Let $G$ be a commutative monoid, $x_1,\dots,x_n\in G$. Let $\psi\in S_n$. Then $\prod_{\nu = 1}^nx_{\psi(\nu)}=\prod_{\nu=1}^nx_\nu$

Question

I started learning from Algebra by Serge Lang. In page 5, he presented an equation

Let $G$ be a commutative monoid, and $x_1,\ldots,x_n$ elements of $G$. Let $\psi$ be a bijection of the set of integers $(1,\ldots,n)$ onto itself. Then $$\prod_{\nu = 1}^n x_{\psi(\nu)} = \prod_{\nu=1}^n x_\nu$$

In this equation, the mapping $\psi(\nu) = \nu $, resulting the same value, I don't understand why $x_{\psi(\nu)}$ bothers to index with a mapping, rather than a number.

Answer 1

Here $\psi(v)$ is a different ordering of the actions of multiplication. The $\Pi x_{\psi(v)}$ refers to a different order of the terms in the product than $\Pi{x_v}$. In words, what that means is "Regardless of the order in which the operation is carried out, the result is the same". Contrast with a non-commutative form of multiplication such as matrix multiplication.

Answer 2

$\psi(\nu)$ is not a mapping, but the value of the map $\psi $ at $\nu$. In other words, the $n$-uple $(x_{\psi(1)},x_{\psi(2)},\dots,x_{\psi(n)})\:$ is the $n$-uple $(x_1, x_2,\dots,x_n)$ enumerated in another order.

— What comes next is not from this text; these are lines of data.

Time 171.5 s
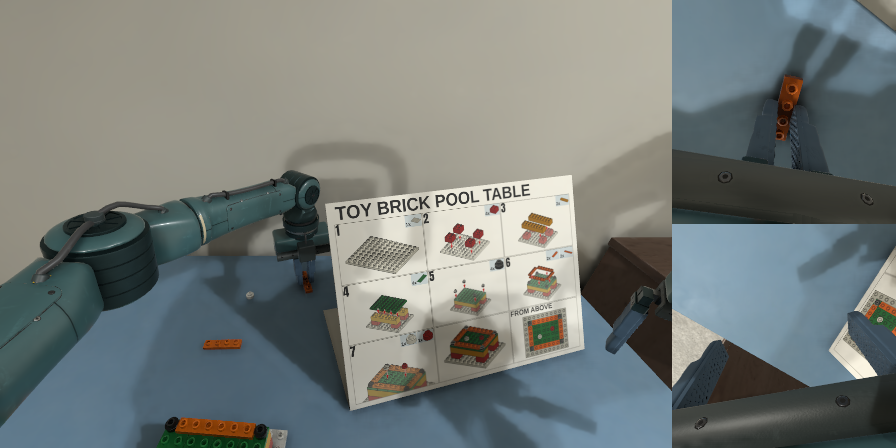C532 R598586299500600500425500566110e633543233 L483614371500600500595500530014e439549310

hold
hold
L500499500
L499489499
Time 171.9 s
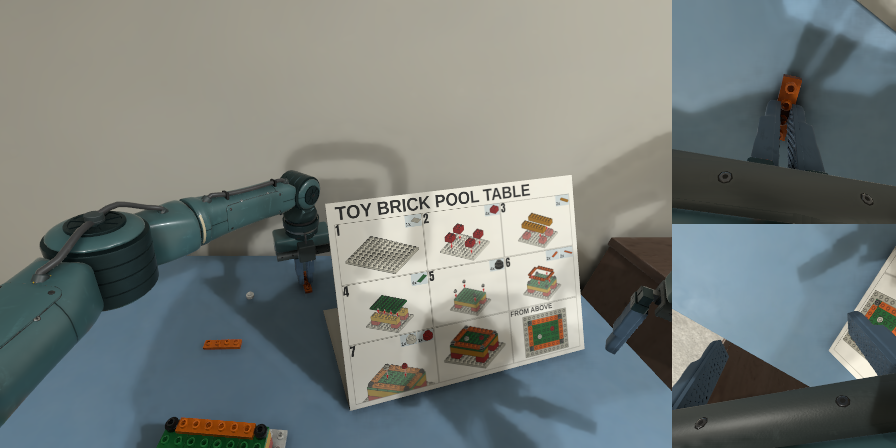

For instance, suppose $n=5$ and $\psi$ is the cycle $(1\,3\,4\,2\,5)$, then the product $$x_1\, x_2\, x_3\, x_4\, x_5 \enspace\text{becomes the product}\enspace x_3\,x_5\,x_4\, x_2\, x_1. $$

Answer 3

This is an easy exercise if you use induction on $n$. Here $\psi$ represents a different order of the elements of $\{1,\dots, n\}$ and hence a different order of the $x_\nu$ (assuming $\psi$ is not the identity map, although the result still holds in that case).

Answer 4

Suggestion: consider the special case when $n = 3$ and write $a, b, c$ for $x_1, x_2, x_3$ respectively. What Lang is saying in that case is that we have all of the following equalities: $$ abc = bac = cab = acb = bca = cba $$ I.e., the product $x_1x_2x_3$ is independent of the way we order the factors $x_1$, $x_2$ and $x_3$. Now try to figure out how to generalise this to arbitrary $n$: what you will need is something to represent how the factors have been reordered: that is Lang's bijection $\psi$ on the index set $\{1, \ldots, n\}$.